Ты лети, буржуй, воробышком!

Выпью кровушку

За зазнобушку,

Чернобровушку…

Именно здесь, в 8-й главе поэмы, где до предела доведен драматизм

личностного начала, намечается наиболее сложный перекресток внутренних

тем блоковской поэмы. В действиях таких людей, как Петруха, есть высокое,

подлинное и исторически закономерное, есть «творческая сила». Она состоит в

«черной злобе, святой злобе», переплетающейся со стремлением к подлинности

и чисто индивидуальных аспектах личности — высокой трагической любви.

Сплетение этих тем дает «мировой пожар в крови» — «творческую силу».

Только эта «творческая сила» простого человека втягивает в историческую

перспективу борющегося с ним, хотя и внутренне мертвого, «плакатно-серого»
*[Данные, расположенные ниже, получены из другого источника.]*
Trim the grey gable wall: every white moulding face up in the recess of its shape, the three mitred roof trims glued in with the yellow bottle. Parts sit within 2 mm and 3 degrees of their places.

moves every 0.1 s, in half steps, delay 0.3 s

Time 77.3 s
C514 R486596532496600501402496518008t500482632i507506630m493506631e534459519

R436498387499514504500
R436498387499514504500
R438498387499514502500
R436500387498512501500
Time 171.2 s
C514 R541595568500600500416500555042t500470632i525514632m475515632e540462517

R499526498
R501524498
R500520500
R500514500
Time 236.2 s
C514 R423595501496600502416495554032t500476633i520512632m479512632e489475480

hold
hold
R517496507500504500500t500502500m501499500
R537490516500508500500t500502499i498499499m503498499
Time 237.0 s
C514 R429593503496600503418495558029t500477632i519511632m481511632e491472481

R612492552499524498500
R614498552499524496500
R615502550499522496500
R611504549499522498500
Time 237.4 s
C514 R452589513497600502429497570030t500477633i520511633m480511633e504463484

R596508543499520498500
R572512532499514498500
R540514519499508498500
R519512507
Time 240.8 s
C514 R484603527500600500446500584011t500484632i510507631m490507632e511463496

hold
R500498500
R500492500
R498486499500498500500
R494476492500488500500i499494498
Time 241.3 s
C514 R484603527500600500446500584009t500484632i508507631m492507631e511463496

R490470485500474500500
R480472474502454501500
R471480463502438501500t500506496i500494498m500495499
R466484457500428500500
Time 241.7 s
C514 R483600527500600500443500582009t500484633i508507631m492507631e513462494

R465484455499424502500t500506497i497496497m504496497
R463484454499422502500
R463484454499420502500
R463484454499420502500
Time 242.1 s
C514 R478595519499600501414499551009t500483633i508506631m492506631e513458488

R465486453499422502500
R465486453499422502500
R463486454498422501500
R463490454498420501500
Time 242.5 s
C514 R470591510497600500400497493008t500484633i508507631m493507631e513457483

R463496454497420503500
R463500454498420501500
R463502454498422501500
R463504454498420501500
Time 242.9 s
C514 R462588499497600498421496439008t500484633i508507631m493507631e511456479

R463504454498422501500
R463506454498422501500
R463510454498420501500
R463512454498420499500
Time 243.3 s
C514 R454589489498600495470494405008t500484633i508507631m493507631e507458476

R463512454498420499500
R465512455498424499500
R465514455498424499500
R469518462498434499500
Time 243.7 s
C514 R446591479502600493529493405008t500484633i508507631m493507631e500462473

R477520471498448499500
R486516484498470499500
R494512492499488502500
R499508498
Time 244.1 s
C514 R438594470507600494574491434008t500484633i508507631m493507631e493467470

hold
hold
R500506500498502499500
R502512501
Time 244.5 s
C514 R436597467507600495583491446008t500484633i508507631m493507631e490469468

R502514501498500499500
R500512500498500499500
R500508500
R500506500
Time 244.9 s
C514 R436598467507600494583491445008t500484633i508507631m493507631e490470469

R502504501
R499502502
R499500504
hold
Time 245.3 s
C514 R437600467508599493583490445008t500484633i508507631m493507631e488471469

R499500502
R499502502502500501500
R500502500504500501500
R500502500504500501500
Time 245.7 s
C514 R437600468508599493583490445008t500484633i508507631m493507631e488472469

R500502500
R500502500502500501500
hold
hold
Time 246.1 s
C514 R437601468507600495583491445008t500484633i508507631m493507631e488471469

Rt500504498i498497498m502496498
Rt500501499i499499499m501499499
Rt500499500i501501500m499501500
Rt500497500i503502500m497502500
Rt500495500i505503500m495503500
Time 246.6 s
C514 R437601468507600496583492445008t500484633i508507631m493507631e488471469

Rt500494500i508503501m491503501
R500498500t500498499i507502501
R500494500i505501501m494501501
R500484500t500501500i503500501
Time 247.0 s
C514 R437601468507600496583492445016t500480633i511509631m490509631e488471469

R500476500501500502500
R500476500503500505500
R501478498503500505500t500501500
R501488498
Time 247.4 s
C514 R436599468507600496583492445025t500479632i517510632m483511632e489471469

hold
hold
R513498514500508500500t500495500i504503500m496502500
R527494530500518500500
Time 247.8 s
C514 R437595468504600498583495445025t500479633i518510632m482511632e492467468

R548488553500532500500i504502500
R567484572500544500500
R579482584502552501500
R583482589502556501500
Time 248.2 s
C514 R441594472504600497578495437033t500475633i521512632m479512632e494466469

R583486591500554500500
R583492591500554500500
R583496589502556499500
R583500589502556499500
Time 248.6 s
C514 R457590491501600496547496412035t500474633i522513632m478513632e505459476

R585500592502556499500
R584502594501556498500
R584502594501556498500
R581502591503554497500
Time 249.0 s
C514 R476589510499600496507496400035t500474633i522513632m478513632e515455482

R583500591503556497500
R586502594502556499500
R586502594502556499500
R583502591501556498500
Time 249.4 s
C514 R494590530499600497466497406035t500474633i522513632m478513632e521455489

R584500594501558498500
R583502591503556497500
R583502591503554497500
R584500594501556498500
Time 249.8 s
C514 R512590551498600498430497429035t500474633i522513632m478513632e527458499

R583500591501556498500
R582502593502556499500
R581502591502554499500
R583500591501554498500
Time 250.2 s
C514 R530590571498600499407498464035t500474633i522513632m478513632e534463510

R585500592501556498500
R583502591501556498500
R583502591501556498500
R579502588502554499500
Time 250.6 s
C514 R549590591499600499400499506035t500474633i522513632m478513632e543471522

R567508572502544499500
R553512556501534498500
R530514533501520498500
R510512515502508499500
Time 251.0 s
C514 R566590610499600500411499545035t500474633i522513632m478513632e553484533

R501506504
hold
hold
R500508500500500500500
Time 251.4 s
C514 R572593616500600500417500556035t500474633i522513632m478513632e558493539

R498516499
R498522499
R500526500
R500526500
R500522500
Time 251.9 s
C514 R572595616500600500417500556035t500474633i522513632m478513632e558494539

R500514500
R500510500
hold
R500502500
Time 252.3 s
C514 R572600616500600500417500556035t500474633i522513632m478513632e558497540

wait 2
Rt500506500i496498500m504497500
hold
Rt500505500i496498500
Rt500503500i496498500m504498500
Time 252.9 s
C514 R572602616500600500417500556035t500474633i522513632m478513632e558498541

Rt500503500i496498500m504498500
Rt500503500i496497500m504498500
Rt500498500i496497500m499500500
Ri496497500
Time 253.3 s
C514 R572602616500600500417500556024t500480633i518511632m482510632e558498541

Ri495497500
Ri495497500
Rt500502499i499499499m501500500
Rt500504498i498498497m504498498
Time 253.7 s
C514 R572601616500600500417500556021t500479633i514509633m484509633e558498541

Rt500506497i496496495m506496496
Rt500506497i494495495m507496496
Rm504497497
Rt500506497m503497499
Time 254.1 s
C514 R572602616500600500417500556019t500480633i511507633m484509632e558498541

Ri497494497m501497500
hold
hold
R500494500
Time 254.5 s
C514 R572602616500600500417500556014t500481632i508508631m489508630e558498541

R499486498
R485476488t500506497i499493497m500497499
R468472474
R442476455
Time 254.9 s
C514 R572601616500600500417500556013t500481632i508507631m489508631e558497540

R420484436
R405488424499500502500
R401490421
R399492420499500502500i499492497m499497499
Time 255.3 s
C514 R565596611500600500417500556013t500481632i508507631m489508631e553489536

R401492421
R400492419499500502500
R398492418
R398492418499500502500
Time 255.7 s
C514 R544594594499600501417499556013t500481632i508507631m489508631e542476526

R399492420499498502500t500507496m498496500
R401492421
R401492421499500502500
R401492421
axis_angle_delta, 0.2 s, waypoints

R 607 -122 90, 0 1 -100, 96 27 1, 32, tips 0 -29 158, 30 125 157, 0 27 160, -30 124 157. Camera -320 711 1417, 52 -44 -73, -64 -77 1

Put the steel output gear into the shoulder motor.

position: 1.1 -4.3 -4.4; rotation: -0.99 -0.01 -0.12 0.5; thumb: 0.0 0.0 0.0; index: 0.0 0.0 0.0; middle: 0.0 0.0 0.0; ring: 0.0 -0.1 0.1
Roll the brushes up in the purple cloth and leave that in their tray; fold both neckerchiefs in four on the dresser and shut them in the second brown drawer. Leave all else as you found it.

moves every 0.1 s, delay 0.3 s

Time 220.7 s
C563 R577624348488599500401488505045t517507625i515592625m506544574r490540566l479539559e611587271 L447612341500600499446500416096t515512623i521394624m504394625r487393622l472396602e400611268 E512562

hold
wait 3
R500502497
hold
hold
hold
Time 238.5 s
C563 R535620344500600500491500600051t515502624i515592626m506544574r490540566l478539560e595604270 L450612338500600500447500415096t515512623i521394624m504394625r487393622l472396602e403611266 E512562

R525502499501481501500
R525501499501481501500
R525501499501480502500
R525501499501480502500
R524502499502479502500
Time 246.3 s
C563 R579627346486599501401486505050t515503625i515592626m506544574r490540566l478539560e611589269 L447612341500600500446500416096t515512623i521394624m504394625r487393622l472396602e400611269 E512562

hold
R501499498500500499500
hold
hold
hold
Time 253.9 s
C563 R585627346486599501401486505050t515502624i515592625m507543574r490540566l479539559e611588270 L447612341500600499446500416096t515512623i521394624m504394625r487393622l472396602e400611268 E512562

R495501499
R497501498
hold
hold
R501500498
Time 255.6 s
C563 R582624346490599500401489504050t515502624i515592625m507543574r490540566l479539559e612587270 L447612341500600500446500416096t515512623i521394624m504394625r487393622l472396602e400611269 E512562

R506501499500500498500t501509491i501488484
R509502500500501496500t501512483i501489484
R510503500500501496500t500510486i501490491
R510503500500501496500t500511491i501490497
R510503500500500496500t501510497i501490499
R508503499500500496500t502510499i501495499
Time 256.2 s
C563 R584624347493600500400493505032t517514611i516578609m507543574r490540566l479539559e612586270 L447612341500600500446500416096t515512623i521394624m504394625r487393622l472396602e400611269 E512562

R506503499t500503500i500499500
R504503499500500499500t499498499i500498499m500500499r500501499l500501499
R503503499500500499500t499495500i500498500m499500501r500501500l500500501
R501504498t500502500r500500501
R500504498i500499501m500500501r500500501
«буржуя». Но, войдя сюда, «буржуй» деформирует, преобразует самую эту

«творческую силу». Он мертвым грузом повисает на ней. В статье

«Интеллигенция и революция» говорится о части «пока непросвещенных, пока

темных» простых людей, втянутых революцией в исторический процесс:

«Среди них есть такие, которые сходят с ума от самосудов, не могут выдержать

крови, которую пролили в темноте своей; такие, которые бьют себя кулаками по

несчастной голове: мы глупые, мы понять не можем; а есть такие, в которых

еще спят творческие силы…» (VI, 19). В людях типа Петрухи просыпаются

«творческие силы», которые могут вылиться в самосуды; рисуя эти «творческие

силы», Блок не идеализирует самосуды — он дает их в трагедийном единстве с

«творческими силами», показывает, что из чего получается в историческом

итоге. Ведь вся трагедийная концепция «Двенадцати» повернута на личность

простого человека, хотя и в эпическом общем контексте.